3. Coffee Grind Size is Off
I can’t tell you the amount of times I’ve seen people use finely ground coffee beans, that should be reserved for espresso or even Turkish coffee, in their drip coffee brewer. The general rule of thumb for this method is medium coarseness. The ground coffee should resemble normal sand. If yours resembles table salt that’s too fine, and if it resembles sea salt that’s too coarse. If you must buy pre-ground coffee for your machine, make sure the grind size is right for the brew method. If you’re grinding whole bean coffee at home - the highly preferred option- you have complete control over getting this just right.
4. Your Coffee Machine Needs a Clean
Just like any piece of kitchen equipment, your coffee machine needs a deep clean on a regular basis.
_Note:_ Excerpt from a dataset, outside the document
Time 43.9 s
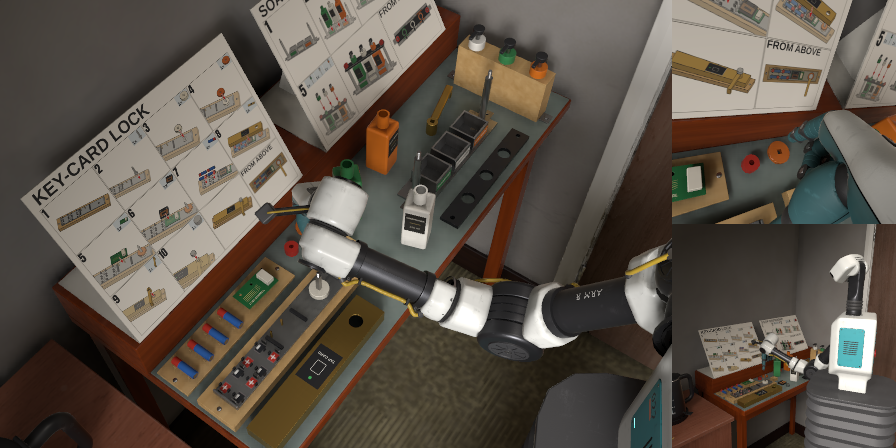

If you don’t scrub out the coffee pot or any components the coffee touches, there is a good chance that you’re tasting the funk left over from previous coffee brews. Long story short, stay on top of cleaning your coffee machine in regular intervals to make sure the remnants of your old coffee don’t make their way into your new brew.
5. Your Equipment Needs an Upgrade
It’s not uncommon to see a low-cost drip coffee maker used for years and years. While I don’t want to encourage anyone to discard functioning equipment, it’s important to make sure your coffee maker is doing what it should. Many of these coffee machines do a very poor job of regulating temperature throughout the brewing process, which can negatively impact the resulting coffee. Additionally, with larger drip coffee makers, you’ll often make much more coffee than you actually need at that moment. Whether that brewed coffee ends up in the sink or sitting on the burner for hours until you can finish it off, both are less than ideal. At the end of the day, good coffee paired with attention to detail can only do so much if the coffee machine itself is not up to par. Is it time to donate or recycle that old coffee brewer and trade up?